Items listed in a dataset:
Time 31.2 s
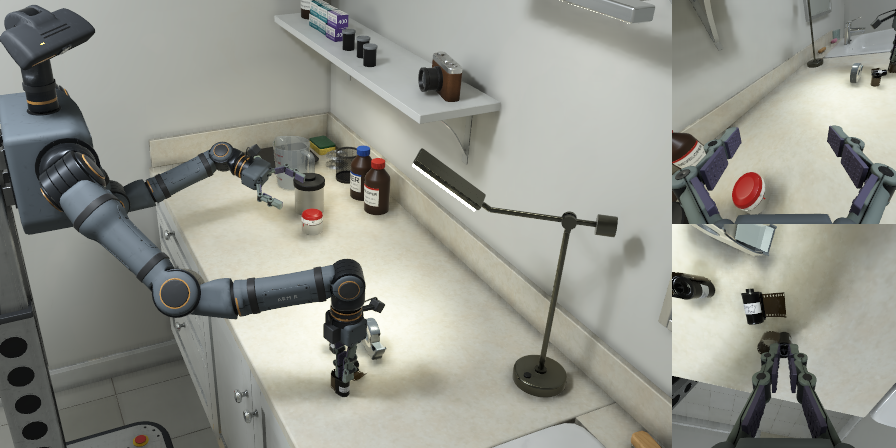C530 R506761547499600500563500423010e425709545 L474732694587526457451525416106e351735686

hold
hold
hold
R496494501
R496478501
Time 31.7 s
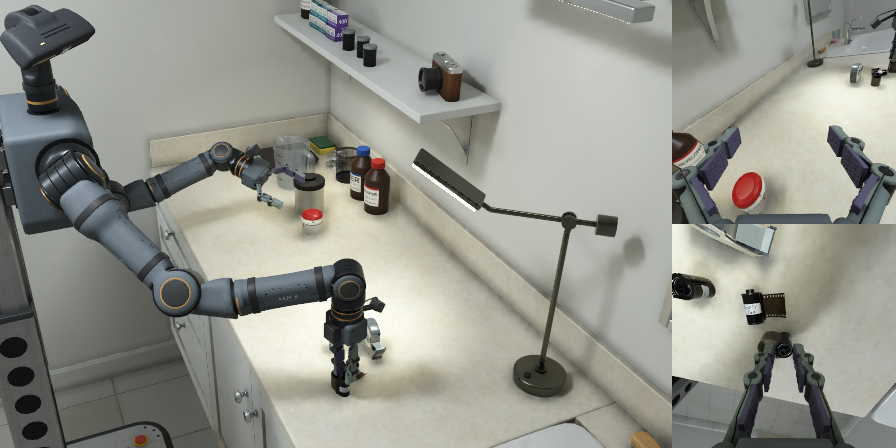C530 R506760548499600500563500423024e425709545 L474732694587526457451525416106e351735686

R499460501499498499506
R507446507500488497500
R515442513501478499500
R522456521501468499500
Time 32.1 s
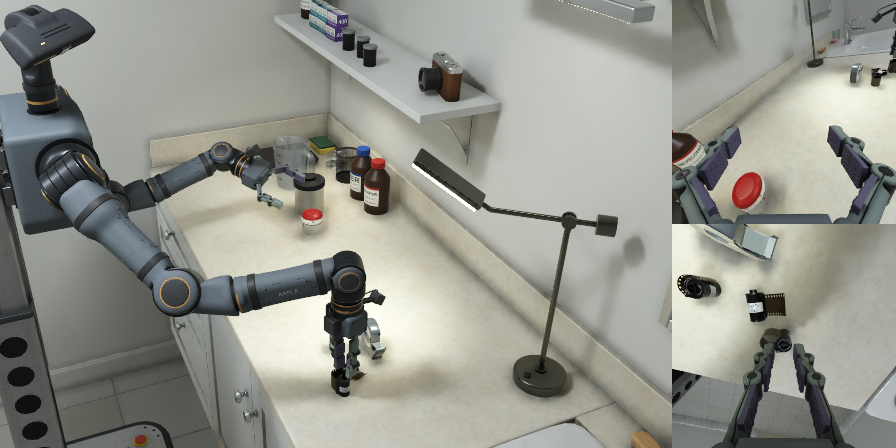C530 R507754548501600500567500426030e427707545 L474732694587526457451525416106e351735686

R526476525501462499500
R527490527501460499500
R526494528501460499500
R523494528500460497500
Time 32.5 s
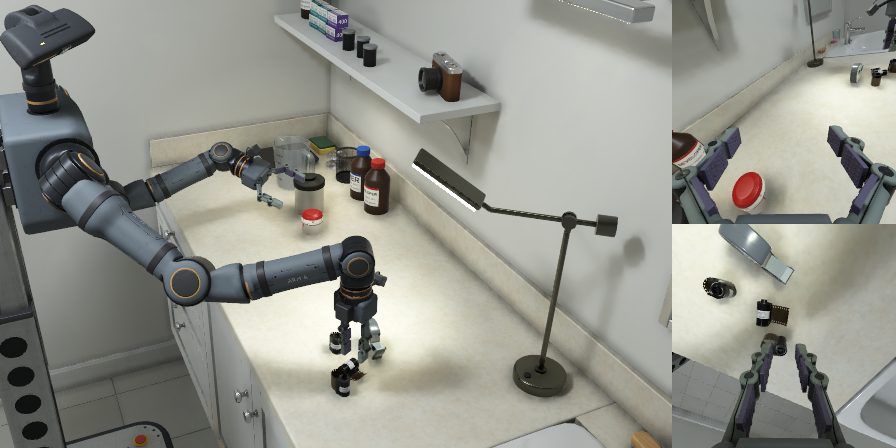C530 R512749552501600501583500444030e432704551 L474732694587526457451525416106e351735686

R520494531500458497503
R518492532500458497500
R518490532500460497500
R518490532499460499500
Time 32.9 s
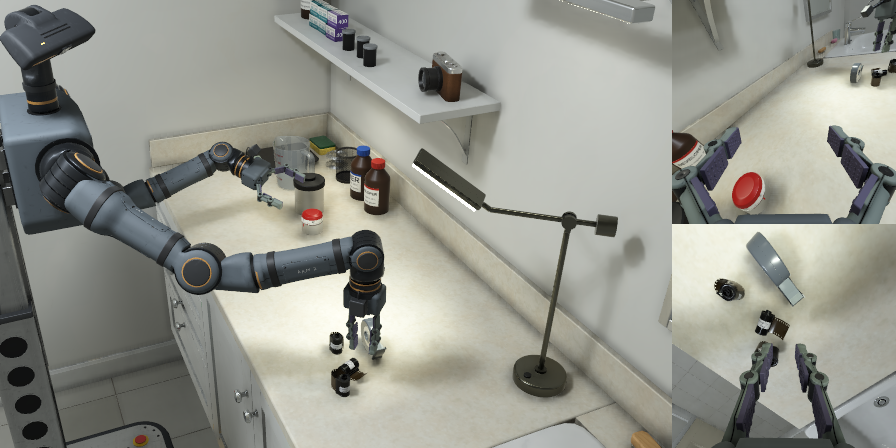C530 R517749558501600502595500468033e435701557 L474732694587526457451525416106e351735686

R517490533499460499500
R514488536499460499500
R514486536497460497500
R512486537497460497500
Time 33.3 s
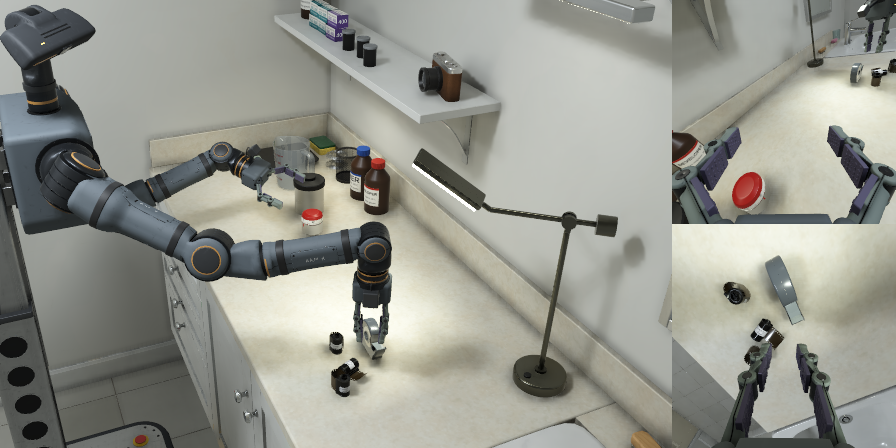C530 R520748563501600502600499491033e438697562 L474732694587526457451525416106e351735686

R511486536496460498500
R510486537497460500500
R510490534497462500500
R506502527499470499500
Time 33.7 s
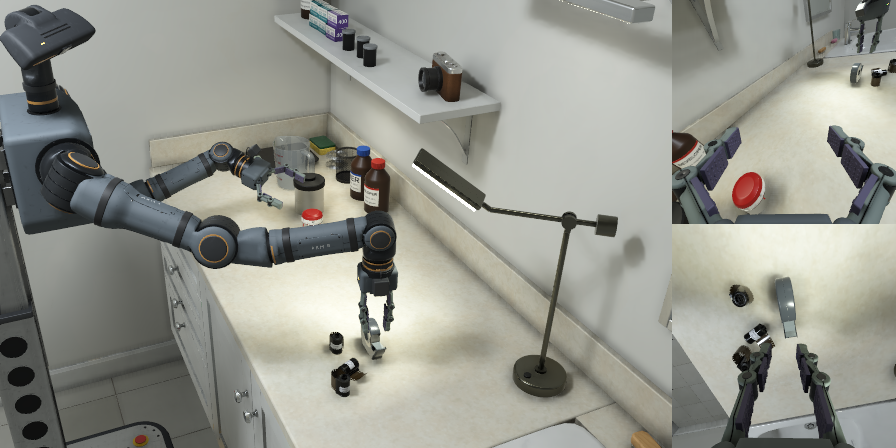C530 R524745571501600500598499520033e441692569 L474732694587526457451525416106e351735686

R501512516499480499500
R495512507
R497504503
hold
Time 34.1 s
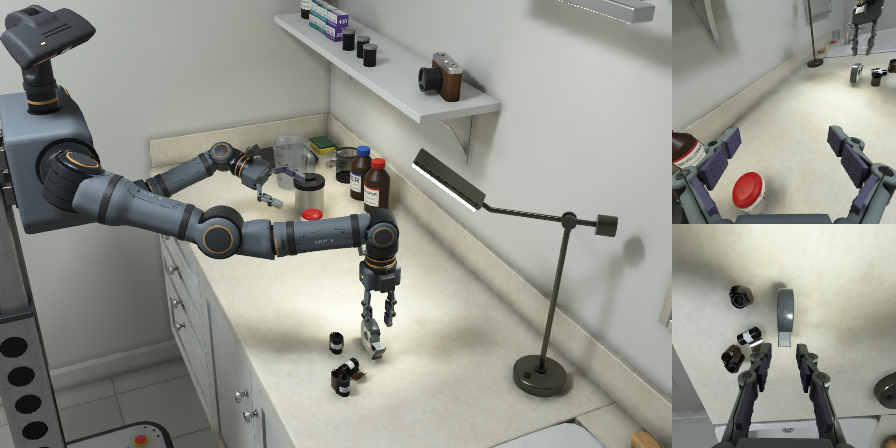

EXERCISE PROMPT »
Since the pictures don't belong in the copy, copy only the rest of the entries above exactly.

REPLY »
Time 31.2 s
C530 R506761547499600500563500423010e425709545 L474732694587526457451525416106e351735686

hold
hold
hold
R496494501
R496478501
Time 31.7 s
C530 R506760548499600500563500423024e425709545 L474732694587526457451525416106e351735686

R499460501499498499506
R507446507500488497500
R515442513501478499500
R522456521501468499500
Time 32.1 s
C530 R507754548501600500567500426030e427707545 L474732694587526457451525416106e351735686

R526476525501462499500
R527490527501460499500
R526494528501460499500
R523494528500460497500
Time 32.5 s
C530 R512749552501600501583500444030e432704551 L474732694587526457451525416106e351735686

R520494531500458497503
R518492532500458497500
R518490532500460497500
R518490532499460499500
Time 32.9 s
C530 R517749558501600502595500468033e435701557 L474732694587526457451525416106e351735686

R517490533499460499500
R514488536499460499500
R514486536497460497500
R512486537497460497500
Time 33.3 s
C530 R520748563501600502600499491033e438697562 L474732694587526457451525416106e351735686

R511486536496460498500
R510486537497460500500
R510490534497462500500
R506502527499470499500
Time 33.7 s
C530 R524745571501600500598499520033e441692569 L474732694587526457451525416106e351735686

R501512516499480499500
R495512507
R497504503
hold
Time 34.1 s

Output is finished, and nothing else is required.